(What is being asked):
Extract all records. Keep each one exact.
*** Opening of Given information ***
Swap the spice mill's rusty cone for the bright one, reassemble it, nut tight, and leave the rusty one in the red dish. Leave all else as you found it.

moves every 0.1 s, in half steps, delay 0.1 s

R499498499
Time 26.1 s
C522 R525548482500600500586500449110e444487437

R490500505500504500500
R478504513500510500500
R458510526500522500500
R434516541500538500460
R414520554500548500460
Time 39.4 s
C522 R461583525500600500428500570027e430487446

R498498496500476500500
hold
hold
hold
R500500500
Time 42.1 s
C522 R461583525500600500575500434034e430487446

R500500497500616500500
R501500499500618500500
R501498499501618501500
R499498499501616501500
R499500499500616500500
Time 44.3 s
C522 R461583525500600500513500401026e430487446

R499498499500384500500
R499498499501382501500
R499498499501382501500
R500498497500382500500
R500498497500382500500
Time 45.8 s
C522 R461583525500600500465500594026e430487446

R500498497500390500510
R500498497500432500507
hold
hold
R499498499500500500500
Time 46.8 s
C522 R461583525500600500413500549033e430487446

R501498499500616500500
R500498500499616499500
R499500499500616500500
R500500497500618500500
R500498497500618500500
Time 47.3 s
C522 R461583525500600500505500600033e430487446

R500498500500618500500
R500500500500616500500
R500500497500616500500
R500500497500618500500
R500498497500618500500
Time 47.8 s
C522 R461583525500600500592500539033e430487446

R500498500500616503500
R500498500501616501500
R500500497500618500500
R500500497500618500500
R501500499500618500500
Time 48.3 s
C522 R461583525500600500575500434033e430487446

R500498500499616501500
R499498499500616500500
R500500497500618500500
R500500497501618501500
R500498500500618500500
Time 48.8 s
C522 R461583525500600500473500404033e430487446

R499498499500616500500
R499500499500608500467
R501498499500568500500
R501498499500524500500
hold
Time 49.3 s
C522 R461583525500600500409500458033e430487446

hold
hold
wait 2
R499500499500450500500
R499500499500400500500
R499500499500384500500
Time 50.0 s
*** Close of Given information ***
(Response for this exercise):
Swap the spice mill's rusty cone for the bright one, reassemble it, nut tight, and leave the rusty one in the red dish. Leave all else as you found it.

moves every 0.1 s, in half steps, delay 0.1 s

R499498499
Time 26.1 s
C522 R525548482500600500586500449110e444487437

R490500505500504500500
R478504513500510500500
R458510526500522500500
R434516541500538500460
R414520554500548500460
Time 39.4 s
C522 R461583525500600500428500570027e430487446

R498498496500476500500
hold
hold
hold
R500500500
Time 42.1 s
C522 R461583525500600500575500434034e430487446

R500500497500616500500
R501500499500618500500
R501498499501618501500
R499498499501616501500
R499500499500616500500
Time 44.3 s
C522 R461583525500600500513500401026e430487446

R499498499500384500500
R499498499501382501500
R499498499501382501500
R500498497500382500500
R500498497500382500500
Time 45.8 s
C522 R461583525500600500465500594026e430487446

R500498497500390500510
R500498497500432500507
hold
hold
R499498499500500500500
Time 46.8 s
C522 R461583525500600500413500549033e430487446

R501498499500616500500
R500498500499616499500
R499500499500616500500
R500500497500618500500
R500498497500618500500
Time 47.3 s
C522 R461583525500600500505500600033e430487446

R500498500500618500500
R500500500500616500500
R500500497500616500500
R500500497500618500500
R500498497500618500500
Time 47.8 s
C522 R461583525500600500592500539033e430487446

R500498500500616503500
R500498500501616501500
R500500497500618500500
R500500497500618500500
R501500499500618500500
Time 48.3 s
C522 R461583525500600500575500434033e430487446

R500498500499616501500
R499498499500616500500
R500500497500618500500
R500500497501618501500
R500498500500618500500
Time 48.8 s
C522 R461583525500600500473500404033e430487446

R499498499500616500500
R499500499500608500467
R501498499500568500500
R501498499500524500500
hold
Time 49.3 s
C522 R461583525500600500409500458033e430487446

hold
hold
wait 2
R499500499500450500500
R499500499500400500500
R499500499500384500500
Time 50.0 s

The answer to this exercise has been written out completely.